Have an idea?

Visit Sawtooth Software Feedback to share your ideas on how we can improve our products.

Identifying bad respondents


I was wondering how to identify bad/random respondents for my CBC experiment (including 2 CBC exercises and some demographic questions). I have read about RLH, completion time and straightliners, but I am not really sure how to use these criteria in practice.

- How should you compute RLH? I understand how you can compute the median, but I am not sure about the calculation of the 95% percentile and whether you should exclude or include respondents below that RLH. And should you use both the median and the 95% percentile RLH, or one of them?

Also, I have 2 CBC exercises. So should I do the HB analysis to get the RLH for both exercises separately (for both the random respondents and my own data), and then calculate the median/95% percentile RLH for both exercises separately (with the random respondents data) and use the calculated numbers for my HB analysis of my 2 exercises separately (comparing it to my own data)? Or should I first combine the 2 exercises and then calculate the RLH on the random respondents with an HB analysis of both exercises at the same time? (If so, the latter, how could I do that?)

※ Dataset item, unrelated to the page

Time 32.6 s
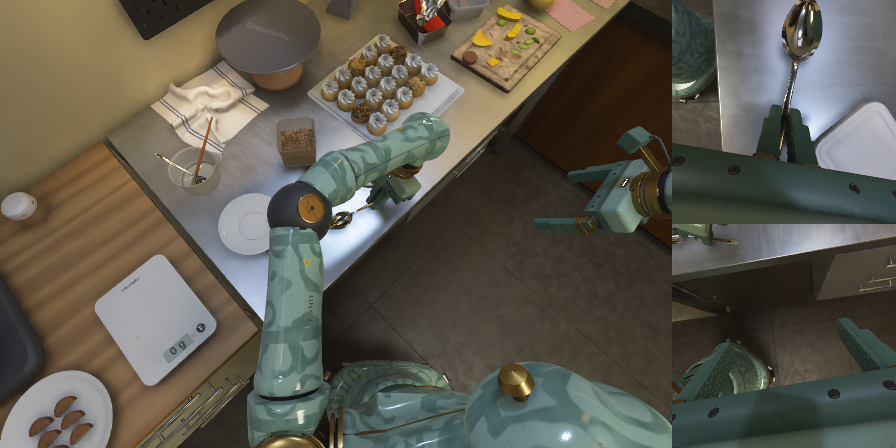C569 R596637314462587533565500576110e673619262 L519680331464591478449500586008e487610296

- What would you say is a 'fast completion time'? Is there any rule for that?

- Should you look the straightliners up by yourself or is there any tool to easily see which respondents are straightliners?

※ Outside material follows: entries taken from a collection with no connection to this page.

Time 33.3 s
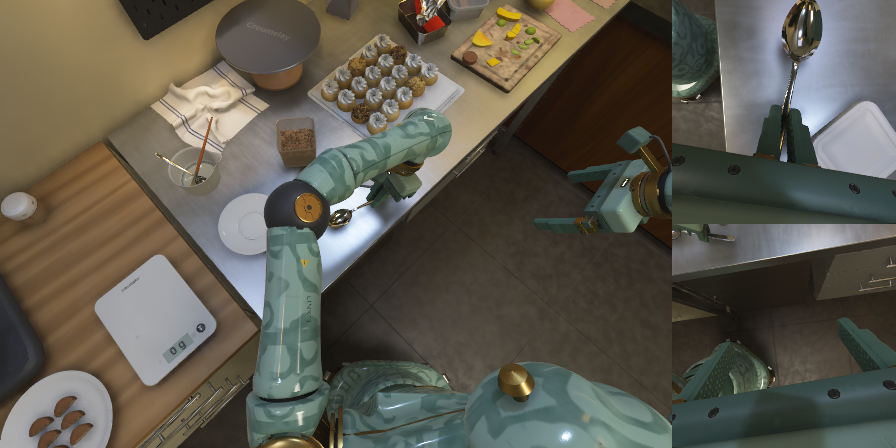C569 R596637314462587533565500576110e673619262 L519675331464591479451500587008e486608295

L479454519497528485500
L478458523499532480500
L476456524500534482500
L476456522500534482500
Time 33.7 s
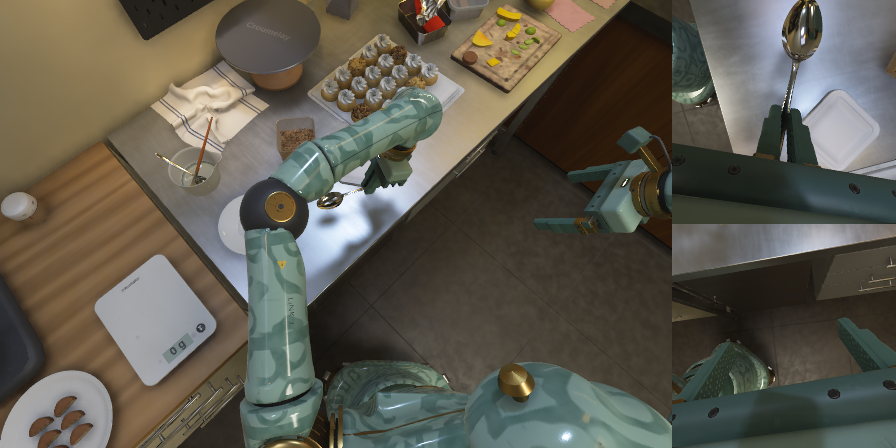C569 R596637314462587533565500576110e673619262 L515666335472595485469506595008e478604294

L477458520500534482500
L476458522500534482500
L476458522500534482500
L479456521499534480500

Are there any more criteria to identify these bad respondents?

Thanks in advance!
asked Apr 20 by -
edited Apr 20
As mentioned in the paper, one way to identify "bad" respondents is to remove those with poor RLH values. To do so, you run an artificial study in Lighthouse Studio with let's say n = 200 respondents and then you identify the 95th percentile value in Excel. An example to help you better imagine what to expect: e.g. minimum robotic RLH value (in the sample of 200 respondents) is 0.32 and maximum is 0.49. A 95th percentile may be e.g. 0.47 --> In your real study, you exclude all respondents that have RLH values <0.47

Regarding speeders: In other posts I read about 40% or 50% faster than the median survey time. There is no rule for that, it is up to you to define that. But this should be a good rule of thumb

Straightliners: I guess this is totally depending on your context. In your study you might include something like contradicting questions (not obvious) as a test, and if people fail, you can exclude them.
Thank you very much, that is really helpful!
I was wondering one more thing: should you first remove respondents based on RLH, then calculate the median survey time based on that new dataset where the respondents that have RLH values lower than the 95th percentile are already removed, then remove speeders, and then after that remove the straightliners (e.g. I saw one respondent who only answered 4 --> the none option)?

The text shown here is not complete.